Re: [PATCH V2 2/4] dt-bindings: arm: fsl: add mu binding doc

From: Oleksij Rempel <o.rempel@pengutronix.de>
Date: 2018-06-22 04:59:04
Also in: linux-arm-kernel

On Fri, Jun 22, 2018 at 03:31:11AM +0000, A.s. Dong wrote:

quoted

-----Original Message-----
From: Oleksij Rempel [mailto:o.rempel@pengutronix.de]
Sent: Friday, June 22, 2018 2:09 AM
To: A.s. Dong <aisheng.dong@nxp.com>
Cc: Sascha Hauer <s.hauer@pengutronix.de>; Rob Herring
[off-list ref]; Mark Rutland [off-list ref];
devicetree@vger.kernel.org; dongas86@gmail.com; dl-linux-imx <linux-
imx@nxp.com>; kernel@pengutronix.de; Fabio Estevam
[off-list ref]; shawnguo@kernel.org; linux-arm-
kernel@lists.infradead.org
Subject: Re: [PATCH V2 2/4] dt-bindings: arm: fsl: add mu binding doc

Hi,

On Thu, Jun 21, 2018 at 05:11:33PM +0000, A.s. Dong wrote:

quoted

Hi Sascha,

quoted

On Wed, Jun 20, 2018 at 01:43:10PM -0600, Rob Herring wrote:

quoted

On Sun, Jun 17, 2018 at 08:49:47PM +0800, Dong Aisheng wrote:

quoted

The Messaging Unit module enables two processors within the SoC
to communicate and coordinate by passing messages (e.g. data,
status and control) through the MU interface.

---
v1->v2:
 * typo fixes
 * remove status property
 * remove imx6&7 compatible string which may be added later for
   the generic mailbox binding

Note: Because MU used by SCU is not implemented as a mailbox
driver, Instead, they're provided in library calls to gain higher

performance.

quoted

Using a binding doesn't mean you have to use an OS's subsystem.
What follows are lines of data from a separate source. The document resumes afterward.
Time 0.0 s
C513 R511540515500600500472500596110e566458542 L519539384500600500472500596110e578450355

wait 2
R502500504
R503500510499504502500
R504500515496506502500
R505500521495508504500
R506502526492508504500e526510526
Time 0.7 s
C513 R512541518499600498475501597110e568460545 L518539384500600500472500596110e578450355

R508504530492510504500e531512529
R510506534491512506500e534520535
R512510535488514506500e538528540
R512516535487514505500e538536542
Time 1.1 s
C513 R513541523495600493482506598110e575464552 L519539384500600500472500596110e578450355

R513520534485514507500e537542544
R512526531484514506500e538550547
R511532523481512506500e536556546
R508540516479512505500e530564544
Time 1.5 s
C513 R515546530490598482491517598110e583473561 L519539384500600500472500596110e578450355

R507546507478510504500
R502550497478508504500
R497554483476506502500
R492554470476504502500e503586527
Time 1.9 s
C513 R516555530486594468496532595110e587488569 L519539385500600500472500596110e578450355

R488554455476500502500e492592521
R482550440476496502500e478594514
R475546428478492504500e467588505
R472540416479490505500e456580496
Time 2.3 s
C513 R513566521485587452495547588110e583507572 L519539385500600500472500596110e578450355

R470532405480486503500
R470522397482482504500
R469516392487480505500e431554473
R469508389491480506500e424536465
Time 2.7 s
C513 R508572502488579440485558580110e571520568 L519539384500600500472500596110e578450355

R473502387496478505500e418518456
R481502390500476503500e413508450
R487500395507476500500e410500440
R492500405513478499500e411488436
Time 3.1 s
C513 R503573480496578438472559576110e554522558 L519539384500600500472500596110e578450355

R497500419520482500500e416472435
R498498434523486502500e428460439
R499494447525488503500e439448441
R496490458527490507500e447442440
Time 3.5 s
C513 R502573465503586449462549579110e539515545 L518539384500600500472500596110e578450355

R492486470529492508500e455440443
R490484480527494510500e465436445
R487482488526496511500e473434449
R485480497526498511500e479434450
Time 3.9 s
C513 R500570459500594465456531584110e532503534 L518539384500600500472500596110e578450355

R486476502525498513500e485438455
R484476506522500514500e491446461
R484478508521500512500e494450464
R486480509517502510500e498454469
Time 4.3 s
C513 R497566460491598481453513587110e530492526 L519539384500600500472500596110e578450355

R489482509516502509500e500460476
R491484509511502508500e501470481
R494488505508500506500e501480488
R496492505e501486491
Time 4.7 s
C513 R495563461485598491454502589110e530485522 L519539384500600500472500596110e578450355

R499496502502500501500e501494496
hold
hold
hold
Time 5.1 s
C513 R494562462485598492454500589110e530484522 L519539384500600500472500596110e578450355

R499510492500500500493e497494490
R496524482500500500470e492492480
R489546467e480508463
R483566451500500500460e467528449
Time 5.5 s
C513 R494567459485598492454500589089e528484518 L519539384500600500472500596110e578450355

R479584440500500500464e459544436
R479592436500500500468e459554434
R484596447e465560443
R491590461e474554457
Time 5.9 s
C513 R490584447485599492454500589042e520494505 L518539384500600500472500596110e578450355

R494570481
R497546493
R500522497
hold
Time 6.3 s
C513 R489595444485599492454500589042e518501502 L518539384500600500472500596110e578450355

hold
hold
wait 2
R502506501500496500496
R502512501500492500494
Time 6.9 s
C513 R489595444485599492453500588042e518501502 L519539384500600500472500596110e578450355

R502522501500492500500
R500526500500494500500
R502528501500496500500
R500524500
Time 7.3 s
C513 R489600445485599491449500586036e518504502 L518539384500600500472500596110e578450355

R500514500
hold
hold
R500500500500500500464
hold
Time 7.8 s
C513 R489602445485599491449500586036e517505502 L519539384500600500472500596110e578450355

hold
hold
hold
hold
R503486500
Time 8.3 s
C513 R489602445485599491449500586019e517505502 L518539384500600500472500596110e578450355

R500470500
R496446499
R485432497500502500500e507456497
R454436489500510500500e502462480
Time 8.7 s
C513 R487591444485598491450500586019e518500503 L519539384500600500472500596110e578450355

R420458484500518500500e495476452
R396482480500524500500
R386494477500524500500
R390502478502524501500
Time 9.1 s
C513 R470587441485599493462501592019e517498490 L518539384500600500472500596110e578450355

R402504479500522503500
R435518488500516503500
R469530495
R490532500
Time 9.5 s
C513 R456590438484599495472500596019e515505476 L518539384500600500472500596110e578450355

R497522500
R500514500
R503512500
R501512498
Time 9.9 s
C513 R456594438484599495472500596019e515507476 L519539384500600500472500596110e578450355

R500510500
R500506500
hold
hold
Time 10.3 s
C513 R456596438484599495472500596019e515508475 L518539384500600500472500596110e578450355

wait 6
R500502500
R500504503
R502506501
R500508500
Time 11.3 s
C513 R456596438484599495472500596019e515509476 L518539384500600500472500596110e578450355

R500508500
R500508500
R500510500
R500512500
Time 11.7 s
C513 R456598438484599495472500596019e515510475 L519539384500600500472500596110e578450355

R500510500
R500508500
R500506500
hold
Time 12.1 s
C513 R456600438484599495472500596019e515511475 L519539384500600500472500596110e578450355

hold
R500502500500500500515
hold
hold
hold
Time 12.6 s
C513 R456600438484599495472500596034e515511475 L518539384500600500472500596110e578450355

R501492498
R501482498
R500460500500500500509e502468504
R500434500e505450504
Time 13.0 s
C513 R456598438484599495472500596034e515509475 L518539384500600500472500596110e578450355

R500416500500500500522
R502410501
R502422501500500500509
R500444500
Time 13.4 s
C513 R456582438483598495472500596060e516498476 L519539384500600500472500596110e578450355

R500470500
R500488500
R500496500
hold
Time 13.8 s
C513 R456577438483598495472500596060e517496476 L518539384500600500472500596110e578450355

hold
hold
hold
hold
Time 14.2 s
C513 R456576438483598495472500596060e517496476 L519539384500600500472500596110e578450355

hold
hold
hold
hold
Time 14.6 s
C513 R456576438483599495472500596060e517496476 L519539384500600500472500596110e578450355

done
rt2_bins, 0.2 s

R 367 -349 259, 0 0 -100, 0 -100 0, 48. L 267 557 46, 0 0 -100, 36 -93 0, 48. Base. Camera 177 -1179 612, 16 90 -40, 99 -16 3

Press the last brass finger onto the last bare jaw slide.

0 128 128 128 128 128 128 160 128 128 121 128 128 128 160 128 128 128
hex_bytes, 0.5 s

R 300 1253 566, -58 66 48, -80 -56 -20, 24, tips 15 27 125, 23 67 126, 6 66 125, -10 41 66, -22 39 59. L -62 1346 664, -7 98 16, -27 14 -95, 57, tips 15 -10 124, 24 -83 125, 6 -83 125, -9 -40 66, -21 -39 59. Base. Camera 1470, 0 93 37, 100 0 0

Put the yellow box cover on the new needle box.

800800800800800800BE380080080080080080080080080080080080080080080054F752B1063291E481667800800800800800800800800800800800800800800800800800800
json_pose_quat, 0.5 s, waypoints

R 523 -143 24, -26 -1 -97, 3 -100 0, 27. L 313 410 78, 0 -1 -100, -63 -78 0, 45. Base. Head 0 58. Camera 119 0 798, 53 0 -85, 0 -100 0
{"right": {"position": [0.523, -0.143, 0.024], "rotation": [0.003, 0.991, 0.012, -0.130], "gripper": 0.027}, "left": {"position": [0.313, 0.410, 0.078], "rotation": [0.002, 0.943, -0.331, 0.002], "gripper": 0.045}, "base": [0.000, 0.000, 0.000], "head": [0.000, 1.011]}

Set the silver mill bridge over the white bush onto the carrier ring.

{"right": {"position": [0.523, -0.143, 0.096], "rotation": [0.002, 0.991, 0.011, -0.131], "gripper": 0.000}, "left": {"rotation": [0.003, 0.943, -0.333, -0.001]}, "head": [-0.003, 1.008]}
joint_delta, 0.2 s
What needs higher performance? What's the performance difference?

Why

quoted

can't the mailbox framework be improved?

From what I see the performance is improved by polling the interrupt
registers rather than using interrupts.
I see no reason though why this can't be implemented with the
mailbox framework as is.

I thought you've agreed to not write generic MU(mailbox) driver for SCU.
https://www.spinics.net/lists/arm-kernel/msg650217.html
But seems it's still not quite certain...

I'd like to explain some more.

1) the interrupt mechanism is not quite suitable for SCU firmware
protocol as the transfer size would be more than 4 words and the
response data size is also undetermined (it's set by SCU firmware side

during a response).

quoted

So polling mode may be the best way to handle this as MU message
handling usually is quite fast in a few microseconds.

2) It's true that Mailbox framework is well designed and powerful.
But it's not quite suitable for SCU MU as we don't need to use the
most bits of it. Mailbox seems like to be more suitable for a generic
MU mailbox driver used by various clients/servers.  But SCU MU are
quite specific to SCU protocol and can't be used by other clients (MU
0~4 is fixed for SCU communication in MX8 HW design).
Even we write a MU Mailbox driver for SCU MU, it's still not a general
one and can't be used by others (e.g. communication with M4).
So I'd believe the current library way is still the best approach for
SCU MU Using. But I'm also okay for another generic MU drivers for
other common communications between A core and M4 side.

3) We actually have tried the MU(Mailbox) internally, it increased a
lot complexity comparing to the current library way and got a booting
time regression issue due to extra delays introduced in handling SCU
protocol in mailbox way.

And finally a nature question to us is:
What the benefit we can get for SCU MU using a mailbox way?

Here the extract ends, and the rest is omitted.